Scientific classification
- Kingdom: Animalia
- Phylum: Chordata
- Class: Aves
- Order: Psittaciformes
- Family: Psittacidae
- Genus: Pyrrhura
- Species: P. albipectus
- Binomial name: Pyrrhura albipectus Chapman, 1914

= White-breasted parakeet =

- Genus: Pyrrhura
- Species: albipectus
- Authority: Chapman, 1914
- Conservation status: VU

Species of bird

The white-breasted parakeet (Pyrrhura albipectus) or white-necked parakeet, is a Vulnerable species of bird in subfamily Arinae of the family Psittacidae, the African and New World parrots.
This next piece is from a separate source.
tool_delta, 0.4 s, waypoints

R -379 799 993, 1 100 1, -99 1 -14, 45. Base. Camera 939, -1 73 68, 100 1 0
It is found in southern Ecuador and possibly in adjacent northern Peru.

==Taxonomy and systematics==

The white-breasted parakeet is monotypic.

==Description==

The white-breasted parakeet is 24 to 25.5 cm long and weighs 83 to 110 g. The sexes are the same. Adults have a thin reddish brown band just above the bill and are brownish from forehead to hindcrown; the crown feathers have gray edges. Their cheeks are green with yellow giving a scaly appearance and their ear coverts are orange. A wide white collar surrounds their neck and the rest of their upperparts are green. Their breast is yellow and the rest of their underparts are green with a rusty tone on the belly. Their wing is mostly green with red primary coverts and dark bluish primaries. The upper side of their tail is dull reddish with a green base and the underside dusky with reddish tips to the feathers. Their bill is blackish and their iris is dark with bare white or whitish skin surrounding it. Immature birds are similar to adults but without the reddish frontal band; they also have paler ear coverts and a white breast.
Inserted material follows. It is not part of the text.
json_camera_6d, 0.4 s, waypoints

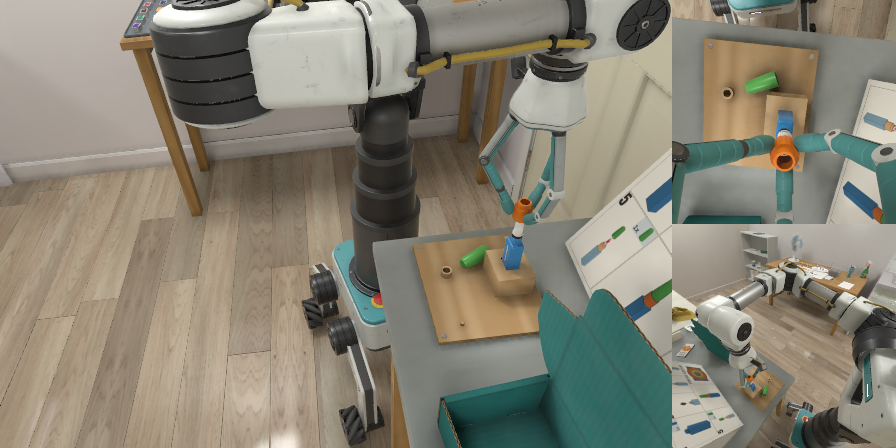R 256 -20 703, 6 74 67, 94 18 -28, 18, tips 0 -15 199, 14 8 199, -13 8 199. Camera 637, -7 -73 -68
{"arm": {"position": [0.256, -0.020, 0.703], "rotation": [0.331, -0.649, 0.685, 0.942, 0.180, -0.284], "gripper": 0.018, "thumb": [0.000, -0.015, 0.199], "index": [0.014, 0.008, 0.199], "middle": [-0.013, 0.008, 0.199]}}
==Distribution and habitat==

The white-breasted parakeet is found on the eastern slope of the Andes in the southeastern Ecuadoran provinces of Morona-Santiago and Zamora-Chinchipe, and possibly in northernmost Cajamarca in Peru. The South American Classification Committee of the American Ornithological Society considers it to be endemic to Ecuador; undocumented sight records in Peru lead the committee to treat it as hypothetical in that country. It inhabits the canopy, clearings, and edges of primary subtropical and tropical forest at elevations between 900 and 2000 m though it usually is found below 1700 m.

==Behavior==
===Movement===

The white-breasted parakeet is not known to have any pattern of movements.

===Feeding===

The white-breasted parakeet feeds on fruit, seeds, and flowers of a variety of plants and trees.

===Breeding===

The white-breasted parakeet nests between May and July, but nothing else is known about its breeding biology.

===Vocalization===

The white-breasted parakeet's most common call is "a series of harsh notes, e.g. "krree krree krree" " that is given both from a perch and in flight. Perched birds also call with single "kurree" or "rrah" notes, though perched birds are often silent. Flocks in flight "call frequently and simultaneously, producing a noisy, harsh chattering."

==Status==

The IUCN originally assessed the white-breasted parakeet as Threatened but since 1994 has treated it as Vulnerable. It has a small range and its estimated population of under 10,000 mature individuals is believed to be decreasing. "Habitat destruction is the principal concern, as upper tropical zone forests east of the Andes are being cleared at an alarming rate." It occurs in Podocarpus National Park and the Tapichalaca Reserve, though the former has lost some habitat due to illegal encroachment. In Tapichalaca Reserve the Fundación Jocotoco has erected nest boxes for the parakeet.